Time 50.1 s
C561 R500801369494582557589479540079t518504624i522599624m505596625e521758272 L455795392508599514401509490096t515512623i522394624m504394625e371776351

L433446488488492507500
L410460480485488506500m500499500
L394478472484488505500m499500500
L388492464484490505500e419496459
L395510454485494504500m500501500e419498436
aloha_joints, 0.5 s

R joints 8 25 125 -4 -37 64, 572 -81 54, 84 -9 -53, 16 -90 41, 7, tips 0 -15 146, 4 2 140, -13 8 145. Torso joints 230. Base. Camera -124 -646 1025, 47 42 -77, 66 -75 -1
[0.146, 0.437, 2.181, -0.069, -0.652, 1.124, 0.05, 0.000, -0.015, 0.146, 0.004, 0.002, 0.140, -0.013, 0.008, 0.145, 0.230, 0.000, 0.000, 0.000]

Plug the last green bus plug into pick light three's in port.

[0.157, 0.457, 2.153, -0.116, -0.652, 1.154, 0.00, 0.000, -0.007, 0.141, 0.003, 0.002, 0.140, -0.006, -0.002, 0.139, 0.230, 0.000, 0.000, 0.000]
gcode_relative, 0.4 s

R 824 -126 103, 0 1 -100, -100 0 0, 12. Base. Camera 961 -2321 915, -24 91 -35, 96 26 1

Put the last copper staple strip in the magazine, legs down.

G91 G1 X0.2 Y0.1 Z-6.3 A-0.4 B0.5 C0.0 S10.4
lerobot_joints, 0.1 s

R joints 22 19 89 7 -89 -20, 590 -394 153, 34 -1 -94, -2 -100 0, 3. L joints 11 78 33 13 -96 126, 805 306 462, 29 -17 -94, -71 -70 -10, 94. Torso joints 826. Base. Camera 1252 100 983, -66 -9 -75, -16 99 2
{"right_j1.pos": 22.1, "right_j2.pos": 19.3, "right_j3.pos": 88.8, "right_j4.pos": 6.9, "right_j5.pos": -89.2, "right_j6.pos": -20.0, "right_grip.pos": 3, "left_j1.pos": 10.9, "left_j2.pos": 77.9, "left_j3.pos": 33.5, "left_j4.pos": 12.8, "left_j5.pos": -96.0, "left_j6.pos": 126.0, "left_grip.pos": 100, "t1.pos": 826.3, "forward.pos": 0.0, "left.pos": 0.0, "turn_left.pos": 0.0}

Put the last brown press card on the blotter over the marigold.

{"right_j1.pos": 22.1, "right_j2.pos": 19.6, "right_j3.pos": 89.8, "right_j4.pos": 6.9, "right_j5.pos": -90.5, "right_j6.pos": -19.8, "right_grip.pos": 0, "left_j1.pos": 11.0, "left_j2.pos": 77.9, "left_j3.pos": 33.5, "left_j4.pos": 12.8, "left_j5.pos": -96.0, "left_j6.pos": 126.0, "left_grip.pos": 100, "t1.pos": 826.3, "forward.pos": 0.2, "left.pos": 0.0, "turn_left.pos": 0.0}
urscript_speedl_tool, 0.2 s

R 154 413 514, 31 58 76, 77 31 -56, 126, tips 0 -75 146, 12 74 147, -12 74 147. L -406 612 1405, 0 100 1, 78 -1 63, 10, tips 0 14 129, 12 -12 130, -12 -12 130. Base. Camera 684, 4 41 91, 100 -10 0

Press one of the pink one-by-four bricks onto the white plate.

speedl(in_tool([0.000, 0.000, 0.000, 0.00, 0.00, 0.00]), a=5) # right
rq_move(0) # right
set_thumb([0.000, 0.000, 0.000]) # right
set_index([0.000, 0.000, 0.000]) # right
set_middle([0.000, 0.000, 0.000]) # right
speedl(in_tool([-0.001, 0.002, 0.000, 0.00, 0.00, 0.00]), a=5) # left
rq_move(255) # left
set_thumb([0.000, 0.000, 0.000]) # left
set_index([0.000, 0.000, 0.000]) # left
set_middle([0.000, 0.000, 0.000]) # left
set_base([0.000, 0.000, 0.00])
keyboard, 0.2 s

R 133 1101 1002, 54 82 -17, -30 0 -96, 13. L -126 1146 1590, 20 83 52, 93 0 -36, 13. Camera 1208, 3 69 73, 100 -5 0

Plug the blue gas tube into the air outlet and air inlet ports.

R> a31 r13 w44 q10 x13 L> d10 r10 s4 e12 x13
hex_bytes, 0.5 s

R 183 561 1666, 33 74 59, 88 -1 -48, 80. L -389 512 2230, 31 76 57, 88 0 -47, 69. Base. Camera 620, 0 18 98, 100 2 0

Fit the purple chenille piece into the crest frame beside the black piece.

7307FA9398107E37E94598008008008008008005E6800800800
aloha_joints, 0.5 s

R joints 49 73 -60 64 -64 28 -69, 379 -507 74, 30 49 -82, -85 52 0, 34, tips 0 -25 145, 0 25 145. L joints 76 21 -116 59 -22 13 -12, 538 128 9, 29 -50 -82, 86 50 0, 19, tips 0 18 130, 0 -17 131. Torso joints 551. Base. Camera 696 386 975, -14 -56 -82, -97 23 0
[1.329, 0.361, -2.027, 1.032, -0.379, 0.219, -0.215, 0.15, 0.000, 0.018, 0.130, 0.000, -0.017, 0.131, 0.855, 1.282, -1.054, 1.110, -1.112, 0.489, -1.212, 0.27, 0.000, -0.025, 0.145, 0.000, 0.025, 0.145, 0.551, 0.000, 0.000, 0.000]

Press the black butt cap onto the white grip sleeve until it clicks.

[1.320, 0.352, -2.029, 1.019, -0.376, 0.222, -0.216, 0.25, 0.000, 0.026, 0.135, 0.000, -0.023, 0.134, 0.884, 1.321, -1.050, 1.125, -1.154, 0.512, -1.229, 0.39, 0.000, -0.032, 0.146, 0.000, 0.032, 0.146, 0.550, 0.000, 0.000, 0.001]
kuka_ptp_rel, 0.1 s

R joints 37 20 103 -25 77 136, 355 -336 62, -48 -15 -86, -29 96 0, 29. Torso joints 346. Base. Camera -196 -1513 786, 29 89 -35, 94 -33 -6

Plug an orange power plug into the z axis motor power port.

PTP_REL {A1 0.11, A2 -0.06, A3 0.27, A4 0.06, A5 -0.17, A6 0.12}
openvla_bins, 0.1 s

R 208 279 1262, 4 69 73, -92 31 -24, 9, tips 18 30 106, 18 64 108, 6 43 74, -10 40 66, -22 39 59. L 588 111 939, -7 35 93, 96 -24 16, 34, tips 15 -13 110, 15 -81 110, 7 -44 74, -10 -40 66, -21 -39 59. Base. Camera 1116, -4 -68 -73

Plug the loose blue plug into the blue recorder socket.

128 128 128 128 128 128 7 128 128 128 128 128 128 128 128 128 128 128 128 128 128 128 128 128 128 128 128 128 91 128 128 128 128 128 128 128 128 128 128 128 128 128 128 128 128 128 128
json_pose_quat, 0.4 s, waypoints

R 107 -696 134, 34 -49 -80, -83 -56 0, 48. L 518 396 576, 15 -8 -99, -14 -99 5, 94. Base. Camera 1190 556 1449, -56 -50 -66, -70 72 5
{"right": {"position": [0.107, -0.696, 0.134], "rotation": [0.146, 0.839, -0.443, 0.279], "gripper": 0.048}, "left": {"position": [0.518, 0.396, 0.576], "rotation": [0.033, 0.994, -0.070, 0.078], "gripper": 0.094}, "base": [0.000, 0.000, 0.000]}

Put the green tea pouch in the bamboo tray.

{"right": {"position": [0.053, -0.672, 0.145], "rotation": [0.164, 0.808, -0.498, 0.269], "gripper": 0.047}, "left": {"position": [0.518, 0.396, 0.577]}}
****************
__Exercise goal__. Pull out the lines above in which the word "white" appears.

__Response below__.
Press one of the pink one-by-four bricks onto the white plate.
Press the black butt cap onto the white grip sleeve until it clicks.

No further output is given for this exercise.